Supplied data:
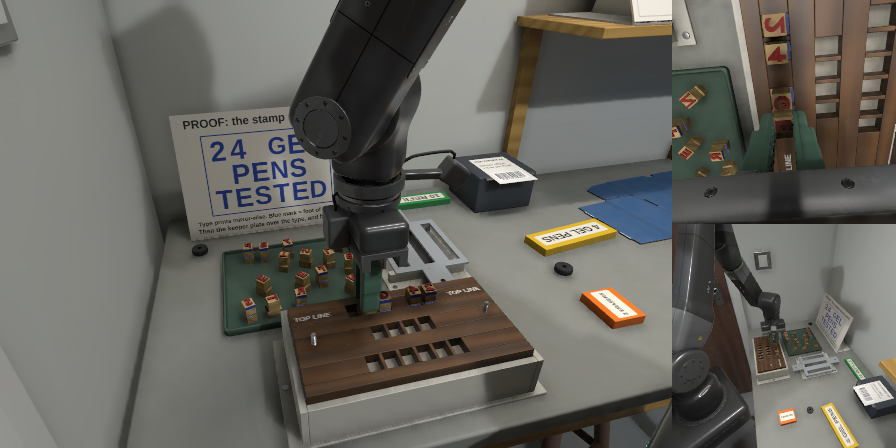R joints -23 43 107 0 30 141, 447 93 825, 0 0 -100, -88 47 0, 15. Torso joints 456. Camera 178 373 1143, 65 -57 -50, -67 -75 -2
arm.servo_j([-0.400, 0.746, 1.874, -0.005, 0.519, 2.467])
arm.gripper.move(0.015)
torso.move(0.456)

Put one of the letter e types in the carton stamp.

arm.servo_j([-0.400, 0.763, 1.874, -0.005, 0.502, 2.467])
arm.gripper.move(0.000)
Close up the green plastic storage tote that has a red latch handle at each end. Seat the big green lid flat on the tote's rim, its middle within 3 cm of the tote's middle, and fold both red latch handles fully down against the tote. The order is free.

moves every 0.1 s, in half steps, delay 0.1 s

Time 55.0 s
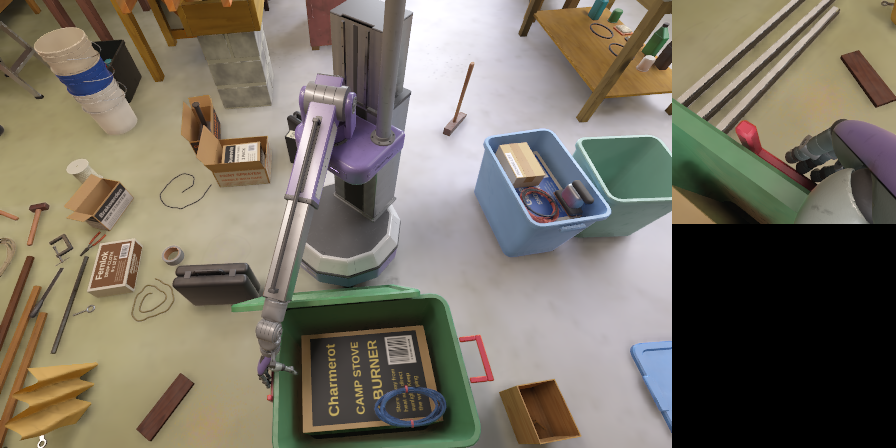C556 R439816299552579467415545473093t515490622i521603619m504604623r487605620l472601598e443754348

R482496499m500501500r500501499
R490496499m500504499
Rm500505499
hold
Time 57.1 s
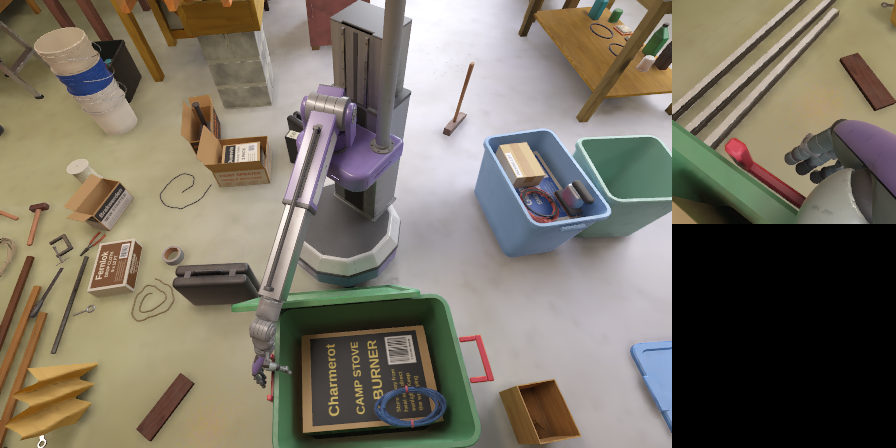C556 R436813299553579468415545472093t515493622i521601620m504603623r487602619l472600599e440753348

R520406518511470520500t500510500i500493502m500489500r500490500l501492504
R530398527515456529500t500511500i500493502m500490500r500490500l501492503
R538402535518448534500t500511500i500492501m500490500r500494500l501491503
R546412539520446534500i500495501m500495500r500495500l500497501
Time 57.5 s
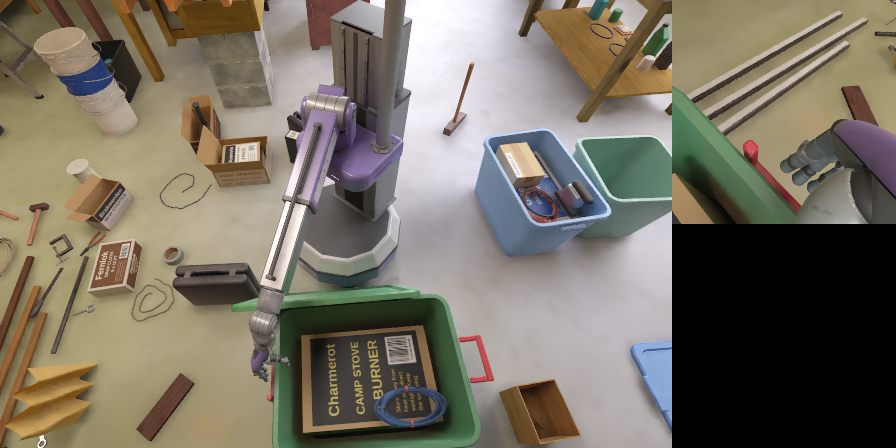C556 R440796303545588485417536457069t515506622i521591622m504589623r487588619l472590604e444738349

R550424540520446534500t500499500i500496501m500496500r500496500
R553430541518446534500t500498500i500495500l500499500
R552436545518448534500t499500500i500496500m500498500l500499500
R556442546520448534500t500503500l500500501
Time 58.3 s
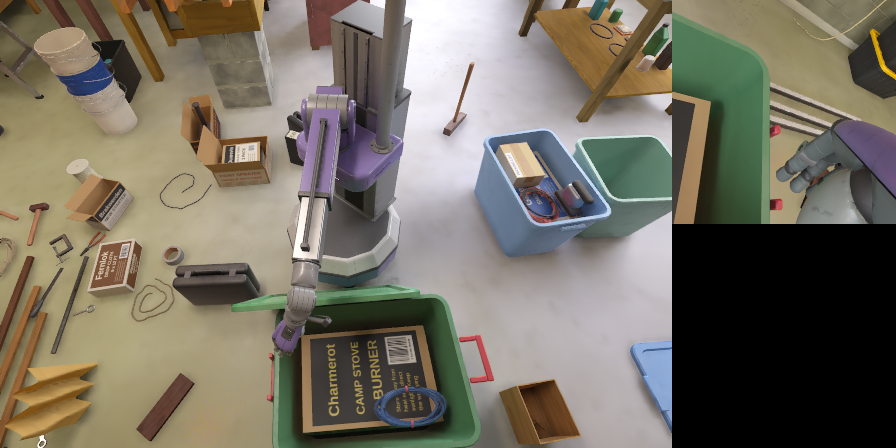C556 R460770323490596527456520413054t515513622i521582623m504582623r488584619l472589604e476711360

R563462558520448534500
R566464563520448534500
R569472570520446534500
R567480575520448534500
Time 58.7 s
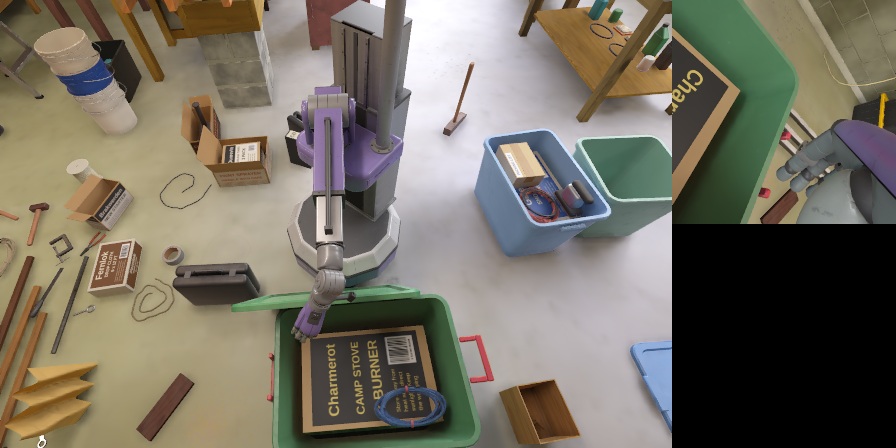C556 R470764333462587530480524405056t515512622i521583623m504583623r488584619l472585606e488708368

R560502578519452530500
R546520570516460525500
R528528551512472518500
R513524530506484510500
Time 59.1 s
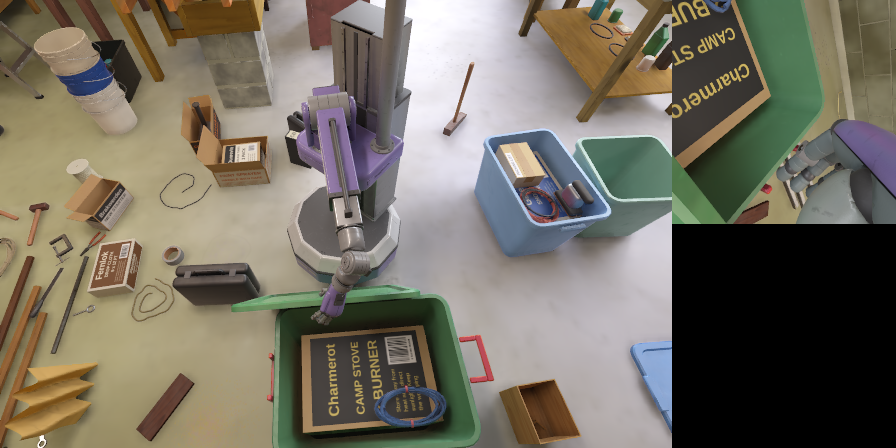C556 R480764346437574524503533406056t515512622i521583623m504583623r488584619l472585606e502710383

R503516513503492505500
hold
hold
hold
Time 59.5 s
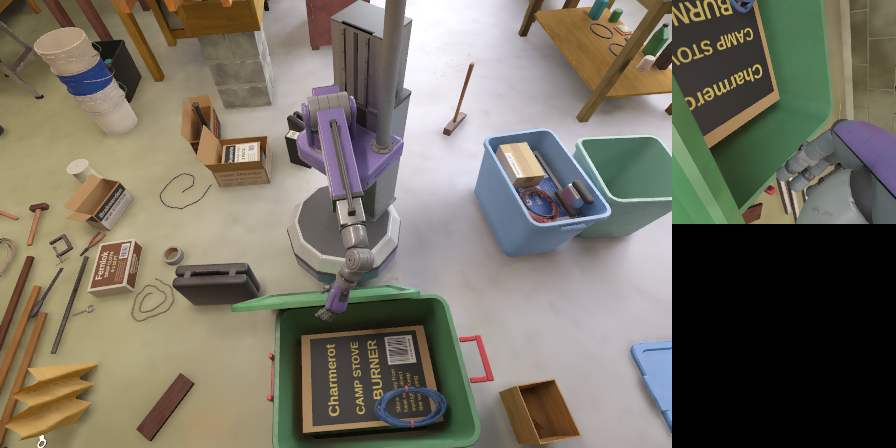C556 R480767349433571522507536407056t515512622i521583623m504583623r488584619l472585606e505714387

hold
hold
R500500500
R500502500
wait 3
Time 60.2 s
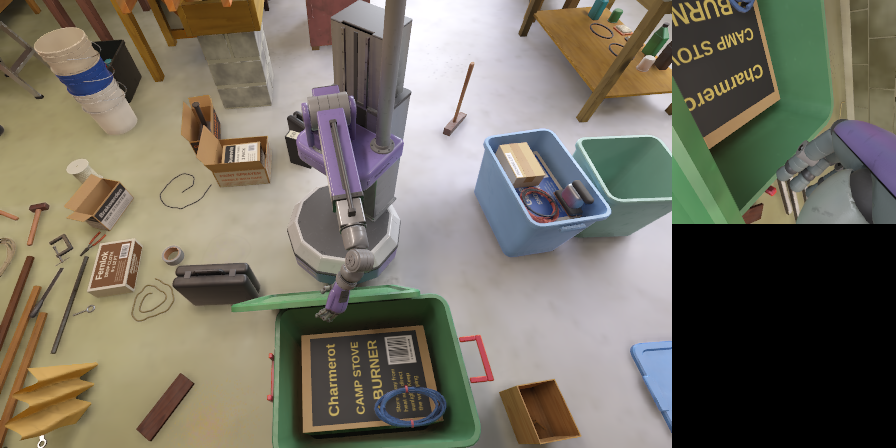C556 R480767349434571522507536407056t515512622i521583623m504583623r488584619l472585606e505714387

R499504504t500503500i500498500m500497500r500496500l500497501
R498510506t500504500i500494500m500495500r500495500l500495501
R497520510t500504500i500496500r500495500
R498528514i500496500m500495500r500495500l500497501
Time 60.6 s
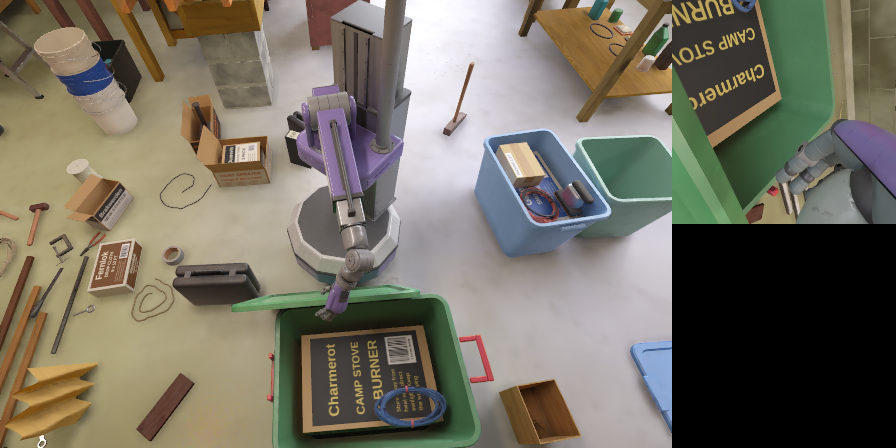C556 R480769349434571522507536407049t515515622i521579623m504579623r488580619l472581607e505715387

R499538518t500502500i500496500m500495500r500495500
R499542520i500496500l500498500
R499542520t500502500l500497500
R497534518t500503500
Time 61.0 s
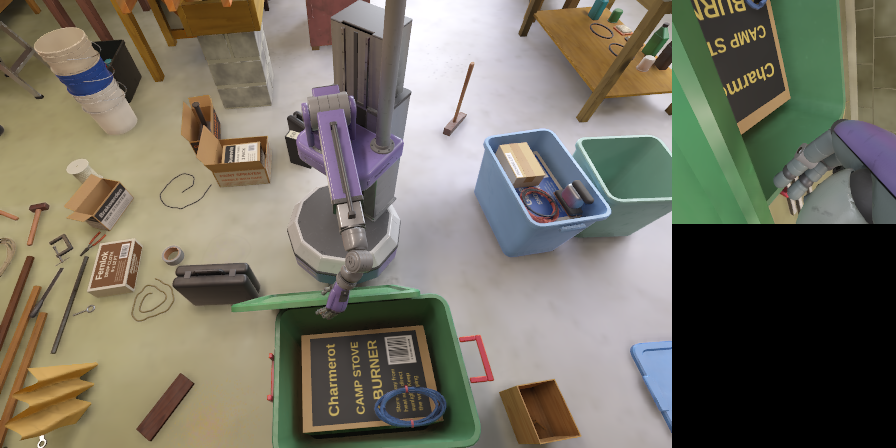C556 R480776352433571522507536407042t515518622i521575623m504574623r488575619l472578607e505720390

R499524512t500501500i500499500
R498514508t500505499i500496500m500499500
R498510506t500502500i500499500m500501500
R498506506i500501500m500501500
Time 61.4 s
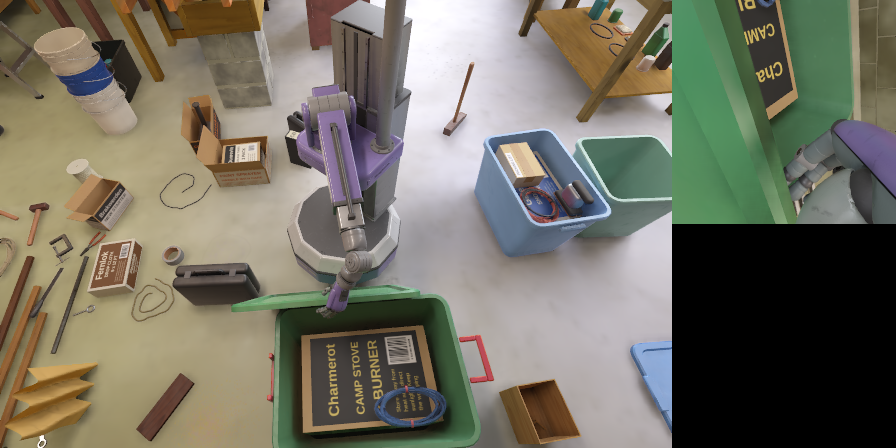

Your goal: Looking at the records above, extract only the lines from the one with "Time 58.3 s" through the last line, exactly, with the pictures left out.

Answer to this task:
Time 58.3 s
C556 R460770323490596527456520413054t515513622i521582623m504582623r488584619l472589604e476711360

R563462558520448534500
R566464563520448534500
R569472570520446534500
R567480575520448534500
Time 58.7 s
C556 R470764333462587530480524405056t515512622i521583623m504583623r488584619l472585606e488708368

R560502578519452530500
R546520570516460525500
R528528551512472518500
R513524530506484510500
Time 59.1 s
C556 R480764346437574524503533406056t515512622i521583623m504583623r488584619l472585606e502710383

R503516513503492505500
hold
hold
hold
Time 59.5 s
C556 R480767349433571522507536407056t515512622i521583623m504583623r488584619l472585606e505714387

hold
hold
R500500500
R500502500
wait 3
Time 60.2 s
C556 R480767349434571522507536407056t515512622i521583623m504583623r488584619l472585606e505714387

R499504504t500503500i500498500m500497500r500496500l500497501
R498510506t500504500i500494500m500495500r500495500l500495501
R497520510t500504500i500496500r500495500
R498528514i500496500m500495500r500495500l500497501
Time 60.6 s
C556 R480769349434571522507536407049t515515622i521579623m504579623r488580619l472581607e505715387

R499538518t500502500i500496500m500495500r500495500
R499542520i500496500l500498500
R499542520t500502500l500497500
R497534518t500503500
Time 61.0 s
C556 R480776352433571522507536407042t515518622i521575623m504574623r488575619l472578607e505720390

R499524512t500501500i500499500
R498514508t500505499i500496500m500499500
R498510506t500502500i500499500m500501500
R498506506i500501500m500501500
Time 61.4 s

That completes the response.